More than being influenced by his final film's uniqueness, though, Rydall found himself intrinsically altered by Jamaica's intense natural beauty. Back home, after eventually finding him self "this-close" to landing several major roles, he realized that acting was no longer the primary fluid chugging through his veins and he began to reform his life around his writing.
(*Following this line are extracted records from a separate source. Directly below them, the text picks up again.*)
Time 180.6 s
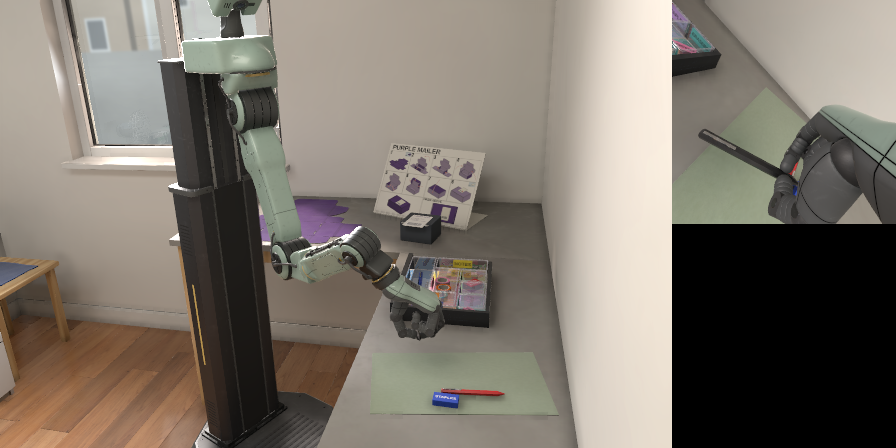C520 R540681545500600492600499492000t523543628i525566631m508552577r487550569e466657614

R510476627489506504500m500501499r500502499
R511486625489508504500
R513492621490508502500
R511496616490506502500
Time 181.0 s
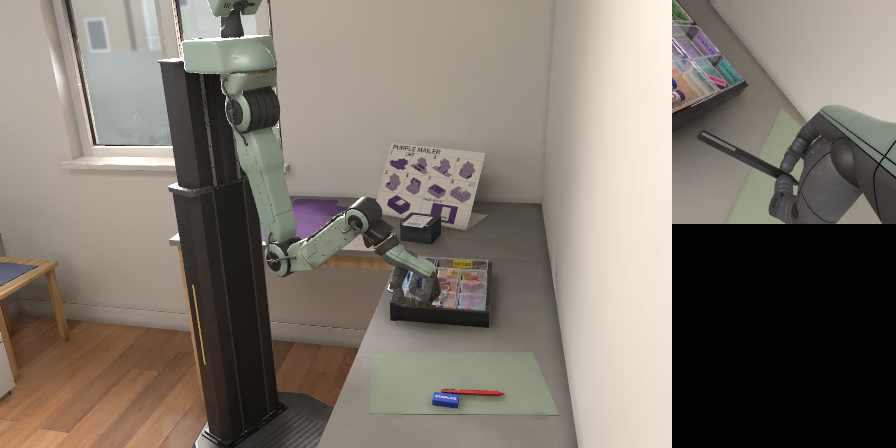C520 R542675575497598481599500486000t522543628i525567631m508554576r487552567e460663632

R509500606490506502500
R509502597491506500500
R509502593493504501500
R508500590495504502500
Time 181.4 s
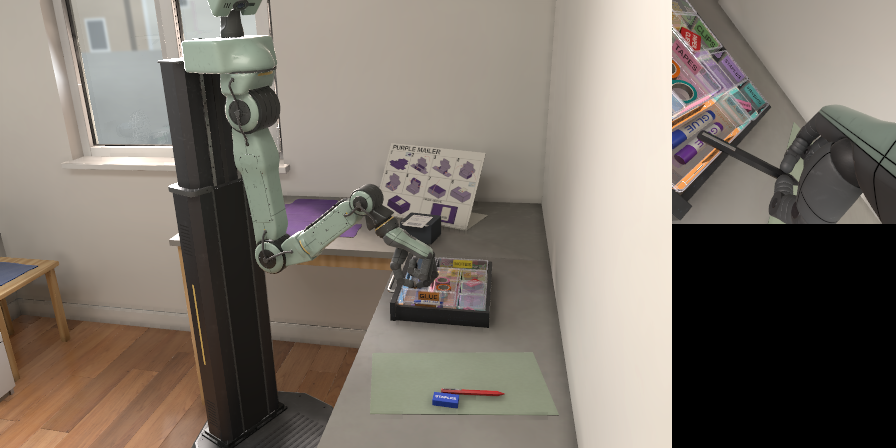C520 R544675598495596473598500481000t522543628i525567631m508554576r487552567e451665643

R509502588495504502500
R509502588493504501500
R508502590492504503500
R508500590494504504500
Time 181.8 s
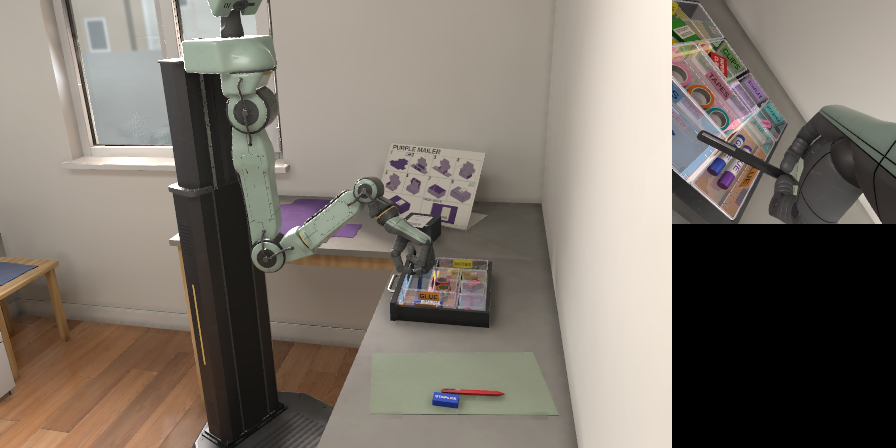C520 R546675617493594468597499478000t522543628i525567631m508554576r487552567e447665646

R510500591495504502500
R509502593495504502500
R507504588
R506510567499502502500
Rather than feeling any regret, though, Rydall has found his work as a screenwriter, speaker and spiritual consultant to be just as intriguing as his eccentric films. He is the author of 'I Could Have Written a Movie Better Than That' and recently spent some time on the writing staff of 'Power Rangers: Wild Force' ("My kids loved that!"). He is currently working with major studios on two films - one that, briefly, even had a role that would have been perfect for him. "Things changed," he notes. Still, there's always another project - and even if Rydall never graces the silver screen again, he has left behind a proud legacy with his appearances in some of the most interesting and fun horror films of the late 80's and early 90's.